Köthen / Stadtkirche St. Jakob: DAS „WEIHNACHTSORATORIUM“ KANTATEN I, V u. VI –  14.12.2019

 Stellvertretend für die vielen Aufführungen des Weihnachtsoratoriums in kleineren Städten und Gemeinden, fernab der großen Musikzentren soll hier eine Aufführung in Köthen stehen, einer Stadt in Sachsen-Anhalt, wo J. S. Bach nach eigenen Aussagen „die glücklichsten sieben Jahre seines Lebens“ am Hof des kleinen Fürstentums verbrachte, damals eine sehr kleine Stadt, jetzt eine wesentlich größere. Das „Weihnachtsoratorium“ komponierte er aber erst später in Leipzig.

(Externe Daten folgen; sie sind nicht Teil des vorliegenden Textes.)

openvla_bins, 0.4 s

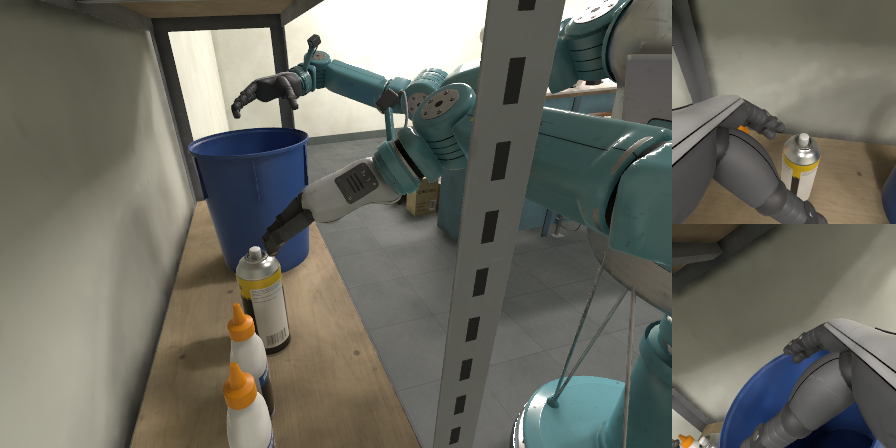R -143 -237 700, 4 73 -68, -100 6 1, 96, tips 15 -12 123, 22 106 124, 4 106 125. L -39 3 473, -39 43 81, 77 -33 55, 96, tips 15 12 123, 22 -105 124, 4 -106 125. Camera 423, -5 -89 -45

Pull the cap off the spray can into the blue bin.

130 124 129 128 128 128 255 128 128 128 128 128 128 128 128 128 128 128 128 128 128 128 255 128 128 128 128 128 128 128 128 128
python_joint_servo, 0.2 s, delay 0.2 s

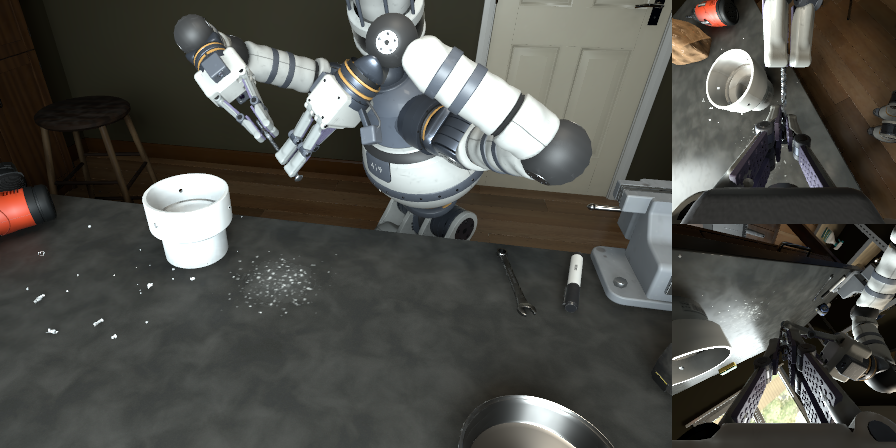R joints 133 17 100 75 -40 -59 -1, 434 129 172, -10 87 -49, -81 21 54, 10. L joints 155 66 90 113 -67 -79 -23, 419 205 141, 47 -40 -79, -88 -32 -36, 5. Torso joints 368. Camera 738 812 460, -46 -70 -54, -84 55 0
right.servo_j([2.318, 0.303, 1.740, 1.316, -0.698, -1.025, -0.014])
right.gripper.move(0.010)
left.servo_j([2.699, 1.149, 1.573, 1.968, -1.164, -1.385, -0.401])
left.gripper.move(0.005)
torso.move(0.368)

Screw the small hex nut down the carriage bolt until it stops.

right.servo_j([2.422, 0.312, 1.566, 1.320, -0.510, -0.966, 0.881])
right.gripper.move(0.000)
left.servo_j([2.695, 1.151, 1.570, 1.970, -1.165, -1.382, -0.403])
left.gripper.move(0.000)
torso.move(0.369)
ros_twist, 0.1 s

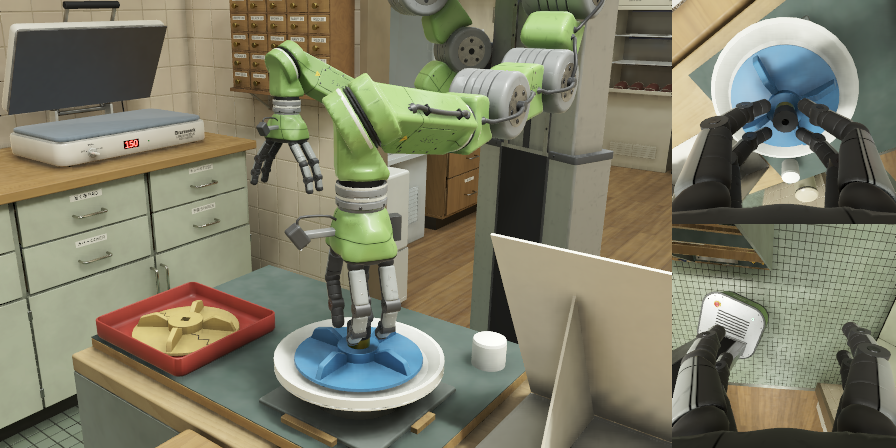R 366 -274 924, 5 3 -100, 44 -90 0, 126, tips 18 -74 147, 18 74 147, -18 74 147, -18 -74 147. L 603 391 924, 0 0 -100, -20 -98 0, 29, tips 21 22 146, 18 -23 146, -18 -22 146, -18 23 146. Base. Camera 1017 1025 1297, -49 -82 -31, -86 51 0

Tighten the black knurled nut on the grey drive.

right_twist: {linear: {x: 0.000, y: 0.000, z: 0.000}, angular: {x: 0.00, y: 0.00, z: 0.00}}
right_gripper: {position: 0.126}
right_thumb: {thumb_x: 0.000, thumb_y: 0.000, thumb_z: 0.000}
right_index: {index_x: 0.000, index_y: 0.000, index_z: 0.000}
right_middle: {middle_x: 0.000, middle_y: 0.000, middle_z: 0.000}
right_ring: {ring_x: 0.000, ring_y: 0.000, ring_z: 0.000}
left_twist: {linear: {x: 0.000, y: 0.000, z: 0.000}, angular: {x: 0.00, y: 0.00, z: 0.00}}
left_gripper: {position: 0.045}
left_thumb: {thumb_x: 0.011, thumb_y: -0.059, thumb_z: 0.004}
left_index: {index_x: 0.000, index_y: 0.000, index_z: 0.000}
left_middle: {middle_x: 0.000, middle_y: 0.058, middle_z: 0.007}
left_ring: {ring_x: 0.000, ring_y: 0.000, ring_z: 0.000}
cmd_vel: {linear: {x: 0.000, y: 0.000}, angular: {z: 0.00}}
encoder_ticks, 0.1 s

Die sehr engagierte Kirchenmusikdirektorin Martina Apitz verstand es, auch unter weniger guten Bedingungen mit dem ortsansässigen Bachchor Köthen und dem Halleschen Orchester, das durch die Pflege der Musik Georg Friedrich Händels mit der Barockzeit stilistisch vertraut ist und recht passabel spielte, ein sehr ansprechendes „Weihnachtoratorium“ mit den Kantaten I, V und VI „auf die Beine zu stellen“. Der Kinderchor, der die Choräle mitsingen sollte, hüllte sich zwar in Schweigen, aber die Frauenstimmen des Bachchores überbrückten diese Unstimmigkeit. Martina Apitz leitete die Aufführung in einem sehr anregenden Tempo und mit großer Umsicht.

Das Solisten-Quartett war sehr unterschiedlich mit professionellen Sängern und nichtprofessionellen Sängerinnen besetzt. Bei der Sopranistin Grit Wagner störte die schrille Höhe, während die Altistin Ingeborg Nielebock mit eher zarter Stimme, aber doch makellos sang. Die Evangelisten-Partie, einschließlich Rezitativen und Arie bewältigte der Tenor Maximilian Vogt vom Opernchor Theater Hof in zuverlässiger Solidität, und Philipp Jekal, Mitglied der Deutschen Oper Berlin, gestaltete die Bass-Partie gut bei Stimme, problemlos und ausdrucksvoll. Wenn auch die Solisten ihre Aufgaben sehr unterschiedlich und nicht in jedem Fall vergleichbar mit den Oratorien-erfahrenen Solisten in den großen Musikzentren, bewältigten, war doch allen ein großes Engagement eigen. Der gute Wille für das Gelingen der Aufführung und die versierte Leitung der Kantorin sorgten für eine sehr gelungene Aufführung. Das Publikum war es zufrieden und verließ mit einem glücklichen, weihnachtlichen Gefühl die große gotische Stadtkirche.